Mereka lalu berlari dan berusaha kabur, namun sayang, satu pemancing berhasil ditarik lagi dengan rambut bayi itu dan terpeleset, akhirnya jatuh ke sungai. Satu pemancing lagi berhasil kabur, dan ia segera lapor polisi. Kasus itu segera ditangani polisi. Tapi nyatanya tiga pemancing yang tewas tak ditemukan luka sedikitpun. Tak ada jejak darah di TKP. Rumor yang beredar setelah peristiwa itu, sering terdengar tangisan bayi di sekitaran sungai. Terdengar teriakan orang minta tolong. Terutama saat hujan turun dan aliran sungai menjadi deras.
Baca Juga : Lapangan Tenis Tak Bertuan
Seiring berjalannya waktu, dan tersebarnya cerita itu di kalangan masyarakat, sekarang banyak dari mereka menyebut bayi siluman itu dengan sebutan Bayi Buncul.

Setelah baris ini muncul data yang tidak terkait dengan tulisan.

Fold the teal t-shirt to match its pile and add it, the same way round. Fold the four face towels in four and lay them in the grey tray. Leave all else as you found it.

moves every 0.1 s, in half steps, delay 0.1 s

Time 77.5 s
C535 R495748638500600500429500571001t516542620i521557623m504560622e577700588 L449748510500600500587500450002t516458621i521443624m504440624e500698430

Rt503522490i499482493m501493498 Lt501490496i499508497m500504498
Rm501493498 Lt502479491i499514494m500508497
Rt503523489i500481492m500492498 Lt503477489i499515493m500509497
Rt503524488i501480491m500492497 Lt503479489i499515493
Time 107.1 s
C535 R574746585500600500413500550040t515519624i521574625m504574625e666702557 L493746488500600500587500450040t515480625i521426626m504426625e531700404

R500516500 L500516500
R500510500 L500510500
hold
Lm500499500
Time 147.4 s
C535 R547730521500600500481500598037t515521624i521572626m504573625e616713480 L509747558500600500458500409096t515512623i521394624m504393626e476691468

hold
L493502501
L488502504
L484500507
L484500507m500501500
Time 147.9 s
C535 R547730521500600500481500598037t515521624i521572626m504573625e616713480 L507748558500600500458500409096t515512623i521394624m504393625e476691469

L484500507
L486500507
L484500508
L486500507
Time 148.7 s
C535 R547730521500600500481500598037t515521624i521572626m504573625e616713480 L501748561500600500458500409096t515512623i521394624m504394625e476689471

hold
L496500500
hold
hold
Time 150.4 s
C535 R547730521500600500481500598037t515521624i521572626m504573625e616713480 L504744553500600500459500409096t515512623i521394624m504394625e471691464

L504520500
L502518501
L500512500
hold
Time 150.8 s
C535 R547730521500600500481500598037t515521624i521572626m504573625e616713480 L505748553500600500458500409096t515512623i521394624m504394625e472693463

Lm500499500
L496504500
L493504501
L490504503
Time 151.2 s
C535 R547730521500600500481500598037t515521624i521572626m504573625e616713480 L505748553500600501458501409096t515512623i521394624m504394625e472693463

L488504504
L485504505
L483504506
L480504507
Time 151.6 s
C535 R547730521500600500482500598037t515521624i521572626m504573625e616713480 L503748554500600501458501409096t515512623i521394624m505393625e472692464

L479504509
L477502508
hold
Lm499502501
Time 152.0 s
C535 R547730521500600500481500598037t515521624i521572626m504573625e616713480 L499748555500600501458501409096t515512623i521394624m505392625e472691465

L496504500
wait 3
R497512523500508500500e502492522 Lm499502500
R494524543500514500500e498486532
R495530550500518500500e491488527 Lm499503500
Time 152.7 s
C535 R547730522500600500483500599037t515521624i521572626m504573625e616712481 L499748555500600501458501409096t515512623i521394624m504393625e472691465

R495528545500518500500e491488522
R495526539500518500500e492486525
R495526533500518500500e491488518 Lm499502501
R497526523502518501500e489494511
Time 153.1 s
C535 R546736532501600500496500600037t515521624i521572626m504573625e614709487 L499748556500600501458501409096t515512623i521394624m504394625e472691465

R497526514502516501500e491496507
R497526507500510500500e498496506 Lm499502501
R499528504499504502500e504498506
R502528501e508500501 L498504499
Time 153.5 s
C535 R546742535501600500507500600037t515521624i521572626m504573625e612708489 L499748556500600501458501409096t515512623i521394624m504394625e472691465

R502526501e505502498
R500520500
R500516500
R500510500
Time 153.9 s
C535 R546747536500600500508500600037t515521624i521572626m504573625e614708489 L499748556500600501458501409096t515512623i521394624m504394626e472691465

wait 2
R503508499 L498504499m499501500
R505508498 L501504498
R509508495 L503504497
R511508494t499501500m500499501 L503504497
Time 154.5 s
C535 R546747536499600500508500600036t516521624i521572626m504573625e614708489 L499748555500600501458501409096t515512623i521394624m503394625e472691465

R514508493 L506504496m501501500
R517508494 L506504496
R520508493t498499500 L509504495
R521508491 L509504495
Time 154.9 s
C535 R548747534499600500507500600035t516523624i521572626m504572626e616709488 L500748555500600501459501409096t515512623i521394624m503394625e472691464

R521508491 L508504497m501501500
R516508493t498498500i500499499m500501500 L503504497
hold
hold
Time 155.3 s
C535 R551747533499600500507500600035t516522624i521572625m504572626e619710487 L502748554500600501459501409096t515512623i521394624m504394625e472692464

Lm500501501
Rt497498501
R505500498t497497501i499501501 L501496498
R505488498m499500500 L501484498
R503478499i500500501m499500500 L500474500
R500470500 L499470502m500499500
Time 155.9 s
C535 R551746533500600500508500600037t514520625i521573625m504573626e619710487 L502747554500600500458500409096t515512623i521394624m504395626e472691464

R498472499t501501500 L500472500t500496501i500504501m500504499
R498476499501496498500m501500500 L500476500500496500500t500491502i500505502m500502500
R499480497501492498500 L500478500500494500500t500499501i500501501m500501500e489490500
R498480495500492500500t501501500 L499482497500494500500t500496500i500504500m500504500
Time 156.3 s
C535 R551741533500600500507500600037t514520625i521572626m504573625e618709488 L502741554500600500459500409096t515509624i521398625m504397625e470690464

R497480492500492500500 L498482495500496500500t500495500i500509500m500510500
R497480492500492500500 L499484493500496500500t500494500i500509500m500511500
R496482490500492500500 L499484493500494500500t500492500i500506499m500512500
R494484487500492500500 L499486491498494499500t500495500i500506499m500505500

Iya adalah anak Ratri, tapi kini jiwanya dikendalikan oleh kekuatan ghaib. Parjo pun meninggal karena membayar nyawa istrinya yang bisa selamat, setelah melahirkan bayi buncul itu. Meski mentalnya terganggu, ia tetap hidup karena nyawa Parjo dan anak didalam kandungan jadi taruhannya. Wanita tua itu adalah roh jahat yang merenggut banyak nyawa, dan menjadikan anak Ratri menjadi siluman.